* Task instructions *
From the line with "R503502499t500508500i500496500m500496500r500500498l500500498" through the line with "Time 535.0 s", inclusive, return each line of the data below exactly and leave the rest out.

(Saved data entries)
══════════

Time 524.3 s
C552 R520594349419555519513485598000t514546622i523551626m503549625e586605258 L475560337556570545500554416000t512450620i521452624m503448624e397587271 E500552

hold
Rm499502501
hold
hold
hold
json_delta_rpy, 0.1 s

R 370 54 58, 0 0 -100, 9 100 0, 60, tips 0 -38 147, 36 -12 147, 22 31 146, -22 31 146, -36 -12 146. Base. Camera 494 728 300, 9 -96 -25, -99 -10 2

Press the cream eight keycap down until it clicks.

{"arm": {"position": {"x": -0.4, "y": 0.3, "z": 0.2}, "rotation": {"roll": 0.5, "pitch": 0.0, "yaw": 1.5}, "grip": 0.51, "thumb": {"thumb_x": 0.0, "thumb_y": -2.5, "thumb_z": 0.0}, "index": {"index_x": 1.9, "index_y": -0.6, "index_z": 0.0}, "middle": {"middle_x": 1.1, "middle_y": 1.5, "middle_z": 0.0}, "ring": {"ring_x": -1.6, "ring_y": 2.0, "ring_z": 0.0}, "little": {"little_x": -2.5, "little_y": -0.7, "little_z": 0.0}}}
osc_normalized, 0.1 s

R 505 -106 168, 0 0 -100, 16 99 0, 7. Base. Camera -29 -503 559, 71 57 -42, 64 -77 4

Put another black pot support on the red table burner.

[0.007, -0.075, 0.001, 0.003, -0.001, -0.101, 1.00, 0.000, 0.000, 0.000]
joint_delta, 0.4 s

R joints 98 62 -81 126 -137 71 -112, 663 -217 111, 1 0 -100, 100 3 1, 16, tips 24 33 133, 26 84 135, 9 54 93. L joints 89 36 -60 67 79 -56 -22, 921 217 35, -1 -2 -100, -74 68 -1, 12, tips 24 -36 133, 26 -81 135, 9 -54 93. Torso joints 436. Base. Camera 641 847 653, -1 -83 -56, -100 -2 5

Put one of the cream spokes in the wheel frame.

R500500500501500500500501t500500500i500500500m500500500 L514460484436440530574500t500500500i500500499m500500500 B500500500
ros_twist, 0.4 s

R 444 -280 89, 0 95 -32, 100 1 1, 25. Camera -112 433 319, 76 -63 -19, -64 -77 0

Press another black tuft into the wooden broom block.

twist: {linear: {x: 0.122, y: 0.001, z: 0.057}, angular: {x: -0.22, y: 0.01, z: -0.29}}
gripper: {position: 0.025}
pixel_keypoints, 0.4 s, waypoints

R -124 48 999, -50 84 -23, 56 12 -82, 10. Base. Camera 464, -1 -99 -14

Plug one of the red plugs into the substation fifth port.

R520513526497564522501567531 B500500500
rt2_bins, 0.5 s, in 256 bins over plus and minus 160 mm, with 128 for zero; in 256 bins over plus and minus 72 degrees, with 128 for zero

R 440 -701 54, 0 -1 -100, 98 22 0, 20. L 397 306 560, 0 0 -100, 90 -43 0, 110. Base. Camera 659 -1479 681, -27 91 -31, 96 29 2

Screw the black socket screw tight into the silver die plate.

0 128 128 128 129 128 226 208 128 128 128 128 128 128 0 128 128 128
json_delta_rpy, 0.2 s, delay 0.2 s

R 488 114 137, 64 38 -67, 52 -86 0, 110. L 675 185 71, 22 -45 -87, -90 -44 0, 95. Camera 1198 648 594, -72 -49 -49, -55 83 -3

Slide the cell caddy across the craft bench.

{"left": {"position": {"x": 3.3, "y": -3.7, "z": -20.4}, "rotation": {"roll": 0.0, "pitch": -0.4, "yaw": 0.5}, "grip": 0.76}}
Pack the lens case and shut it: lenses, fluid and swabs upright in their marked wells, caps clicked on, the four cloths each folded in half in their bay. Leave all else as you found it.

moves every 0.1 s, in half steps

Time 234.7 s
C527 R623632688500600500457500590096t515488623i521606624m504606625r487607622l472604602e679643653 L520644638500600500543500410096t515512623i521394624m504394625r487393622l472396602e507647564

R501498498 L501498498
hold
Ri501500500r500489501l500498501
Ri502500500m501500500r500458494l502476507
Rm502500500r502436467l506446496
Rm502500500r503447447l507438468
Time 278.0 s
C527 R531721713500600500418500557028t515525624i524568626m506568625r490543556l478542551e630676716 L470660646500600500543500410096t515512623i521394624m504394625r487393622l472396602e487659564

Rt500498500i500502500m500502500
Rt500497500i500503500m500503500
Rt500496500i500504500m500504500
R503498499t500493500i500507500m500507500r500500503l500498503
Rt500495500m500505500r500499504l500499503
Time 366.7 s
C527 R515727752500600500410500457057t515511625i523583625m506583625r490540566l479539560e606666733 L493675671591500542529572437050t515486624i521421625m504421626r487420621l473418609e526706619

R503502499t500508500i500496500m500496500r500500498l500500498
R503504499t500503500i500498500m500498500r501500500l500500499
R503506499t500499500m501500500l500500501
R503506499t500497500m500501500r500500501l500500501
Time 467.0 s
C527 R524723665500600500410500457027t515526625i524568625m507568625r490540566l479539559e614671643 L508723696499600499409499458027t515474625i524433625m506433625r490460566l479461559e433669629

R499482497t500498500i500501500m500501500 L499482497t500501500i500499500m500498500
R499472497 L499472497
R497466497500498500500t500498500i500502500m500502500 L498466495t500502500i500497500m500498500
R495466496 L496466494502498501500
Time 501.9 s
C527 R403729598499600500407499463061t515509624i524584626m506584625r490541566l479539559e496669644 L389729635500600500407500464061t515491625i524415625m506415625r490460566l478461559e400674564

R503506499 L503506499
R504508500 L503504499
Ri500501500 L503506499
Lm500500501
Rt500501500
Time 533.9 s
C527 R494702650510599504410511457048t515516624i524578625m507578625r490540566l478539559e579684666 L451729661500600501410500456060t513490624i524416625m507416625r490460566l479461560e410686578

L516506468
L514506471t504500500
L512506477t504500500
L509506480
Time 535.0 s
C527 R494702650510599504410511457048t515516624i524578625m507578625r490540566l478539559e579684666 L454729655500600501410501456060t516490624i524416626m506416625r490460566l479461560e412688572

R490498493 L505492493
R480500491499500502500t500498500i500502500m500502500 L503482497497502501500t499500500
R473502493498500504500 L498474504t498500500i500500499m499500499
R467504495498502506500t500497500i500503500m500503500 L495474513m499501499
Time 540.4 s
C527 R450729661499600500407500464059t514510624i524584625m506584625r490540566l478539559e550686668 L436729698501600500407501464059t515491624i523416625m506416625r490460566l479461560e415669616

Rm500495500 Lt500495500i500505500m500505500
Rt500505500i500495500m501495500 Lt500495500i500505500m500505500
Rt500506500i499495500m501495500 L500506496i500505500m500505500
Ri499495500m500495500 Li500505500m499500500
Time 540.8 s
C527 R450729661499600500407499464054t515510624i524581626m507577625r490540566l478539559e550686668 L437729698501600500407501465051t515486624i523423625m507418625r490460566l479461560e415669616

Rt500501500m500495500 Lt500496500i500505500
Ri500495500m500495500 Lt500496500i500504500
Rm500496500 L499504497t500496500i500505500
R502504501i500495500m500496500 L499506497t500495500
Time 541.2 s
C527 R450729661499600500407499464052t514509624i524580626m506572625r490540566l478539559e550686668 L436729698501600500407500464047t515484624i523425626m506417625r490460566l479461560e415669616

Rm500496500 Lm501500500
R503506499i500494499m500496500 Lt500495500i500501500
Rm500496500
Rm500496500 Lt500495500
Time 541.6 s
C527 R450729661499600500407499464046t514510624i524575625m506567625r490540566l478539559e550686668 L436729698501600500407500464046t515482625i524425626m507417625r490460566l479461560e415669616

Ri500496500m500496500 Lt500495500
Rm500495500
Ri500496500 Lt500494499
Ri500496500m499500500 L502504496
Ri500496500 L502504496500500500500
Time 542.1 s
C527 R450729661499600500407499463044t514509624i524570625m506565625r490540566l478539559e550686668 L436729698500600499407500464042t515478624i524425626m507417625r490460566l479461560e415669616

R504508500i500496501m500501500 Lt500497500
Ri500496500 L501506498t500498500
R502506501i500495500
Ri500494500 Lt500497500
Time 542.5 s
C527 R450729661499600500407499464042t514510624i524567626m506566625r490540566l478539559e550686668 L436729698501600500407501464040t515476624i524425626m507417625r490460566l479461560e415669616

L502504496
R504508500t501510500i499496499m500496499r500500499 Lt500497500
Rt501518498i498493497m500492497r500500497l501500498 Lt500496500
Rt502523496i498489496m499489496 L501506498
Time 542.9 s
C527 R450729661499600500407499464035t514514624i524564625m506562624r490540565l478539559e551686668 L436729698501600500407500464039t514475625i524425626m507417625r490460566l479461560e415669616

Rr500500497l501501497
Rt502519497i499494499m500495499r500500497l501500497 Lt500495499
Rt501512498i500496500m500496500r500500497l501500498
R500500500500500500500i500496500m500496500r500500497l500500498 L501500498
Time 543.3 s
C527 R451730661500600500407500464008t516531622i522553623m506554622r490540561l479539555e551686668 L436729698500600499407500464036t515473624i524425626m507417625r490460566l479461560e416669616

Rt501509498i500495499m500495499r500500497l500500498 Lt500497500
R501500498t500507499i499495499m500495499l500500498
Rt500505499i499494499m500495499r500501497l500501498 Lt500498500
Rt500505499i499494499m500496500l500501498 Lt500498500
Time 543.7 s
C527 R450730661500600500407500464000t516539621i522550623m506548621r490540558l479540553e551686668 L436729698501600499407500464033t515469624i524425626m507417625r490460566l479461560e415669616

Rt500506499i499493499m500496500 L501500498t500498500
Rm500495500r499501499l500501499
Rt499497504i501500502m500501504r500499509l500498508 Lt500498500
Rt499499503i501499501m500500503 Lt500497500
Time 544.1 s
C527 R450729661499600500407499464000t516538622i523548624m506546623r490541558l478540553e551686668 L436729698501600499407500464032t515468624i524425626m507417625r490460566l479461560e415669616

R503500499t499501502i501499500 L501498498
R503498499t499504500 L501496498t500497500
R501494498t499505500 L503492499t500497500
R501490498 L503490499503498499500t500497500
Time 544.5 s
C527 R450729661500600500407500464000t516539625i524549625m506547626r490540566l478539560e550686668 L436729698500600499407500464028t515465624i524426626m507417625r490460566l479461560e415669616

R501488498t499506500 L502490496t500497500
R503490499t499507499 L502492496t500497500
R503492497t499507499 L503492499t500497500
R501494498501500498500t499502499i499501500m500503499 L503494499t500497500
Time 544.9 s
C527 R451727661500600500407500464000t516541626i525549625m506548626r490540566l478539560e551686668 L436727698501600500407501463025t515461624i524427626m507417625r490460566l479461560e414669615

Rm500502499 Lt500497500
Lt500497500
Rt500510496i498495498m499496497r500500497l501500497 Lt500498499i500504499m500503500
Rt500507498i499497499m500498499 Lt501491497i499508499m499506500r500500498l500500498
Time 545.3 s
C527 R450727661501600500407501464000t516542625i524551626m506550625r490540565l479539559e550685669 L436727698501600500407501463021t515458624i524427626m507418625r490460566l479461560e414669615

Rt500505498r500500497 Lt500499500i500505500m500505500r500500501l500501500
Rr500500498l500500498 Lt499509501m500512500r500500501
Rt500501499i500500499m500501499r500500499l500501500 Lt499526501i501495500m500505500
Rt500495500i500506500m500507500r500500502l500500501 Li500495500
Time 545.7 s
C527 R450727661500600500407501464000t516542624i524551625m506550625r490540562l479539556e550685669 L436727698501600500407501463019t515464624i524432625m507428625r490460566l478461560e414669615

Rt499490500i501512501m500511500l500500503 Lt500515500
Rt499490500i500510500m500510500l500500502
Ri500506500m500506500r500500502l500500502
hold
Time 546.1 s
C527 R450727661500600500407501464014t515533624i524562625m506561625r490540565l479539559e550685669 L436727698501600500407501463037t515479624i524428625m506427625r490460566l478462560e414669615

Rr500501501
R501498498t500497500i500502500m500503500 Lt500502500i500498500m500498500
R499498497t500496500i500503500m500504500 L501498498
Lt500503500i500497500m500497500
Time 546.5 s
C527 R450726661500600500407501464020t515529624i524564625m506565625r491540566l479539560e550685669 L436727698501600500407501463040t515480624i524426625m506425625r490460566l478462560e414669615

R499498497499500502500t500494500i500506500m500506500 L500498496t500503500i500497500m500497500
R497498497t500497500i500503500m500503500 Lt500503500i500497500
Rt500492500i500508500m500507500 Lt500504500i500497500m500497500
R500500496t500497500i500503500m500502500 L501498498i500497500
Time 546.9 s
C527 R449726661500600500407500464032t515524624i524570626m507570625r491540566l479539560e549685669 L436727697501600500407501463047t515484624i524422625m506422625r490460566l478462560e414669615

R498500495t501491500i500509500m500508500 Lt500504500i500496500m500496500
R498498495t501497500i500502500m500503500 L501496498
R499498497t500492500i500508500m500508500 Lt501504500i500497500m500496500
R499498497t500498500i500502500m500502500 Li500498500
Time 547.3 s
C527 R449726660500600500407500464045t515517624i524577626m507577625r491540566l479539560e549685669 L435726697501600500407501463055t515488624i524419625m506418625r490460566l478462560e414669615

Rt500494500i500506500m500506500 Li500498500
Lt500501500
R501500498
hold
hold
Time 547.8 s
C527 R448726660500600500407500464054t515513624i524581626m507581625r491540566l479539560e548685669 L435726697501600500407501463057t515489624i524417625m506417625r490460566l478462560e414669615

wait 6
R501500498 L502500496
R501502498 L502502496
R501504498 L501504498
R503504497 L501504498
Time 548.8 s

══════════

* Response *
R503502499t500508500i500496500m500496500r500500498l500500498
R503504499t500503500i500498500m500498500r501500500l500500499
R503506499t500499500m501500500l500500501
R503506499t500497500m500501500r500500501l500500501
Time 467.0 s
C527 R524723665500600500410500457027t515526625i524568625m507568625r490540566l479539559e614671643 L508723696499600499409499458027t515474625i524433625m506433625r490460566l479461559e433669629

R499482497t500498500i500501500m500501500 L499482497t500501500i500499500m500498500
R499472497 L499472497
R497466497500498500500t500498500i500502500m500502500 L498466495t500502500i500497500m500498500
R495466496 L496466494502498501500
Time 501.9 s
C527 R403729598499600500407499463061t515509624i524584626m506584625r490541566l479539559e496669644 L389729635500600500407500464061t515491625i524415625m506415625r490460566l478461559e400674564

R503506499 L503506499
R504508500 L503504499
Ri500501500 L503506499
Lm500500501
Rt500501500
Time 533.9 s
C527 R494702650510599504410511457048t515516624i524578625m507578625r490540566l478539559e579684666 L451729661500600501410500456060t513490624i524416625m507416625r490460566l479461560e410686578

L516506468
L514506471t504500500
L512506477t504500500
L509506480
Time 535.0 s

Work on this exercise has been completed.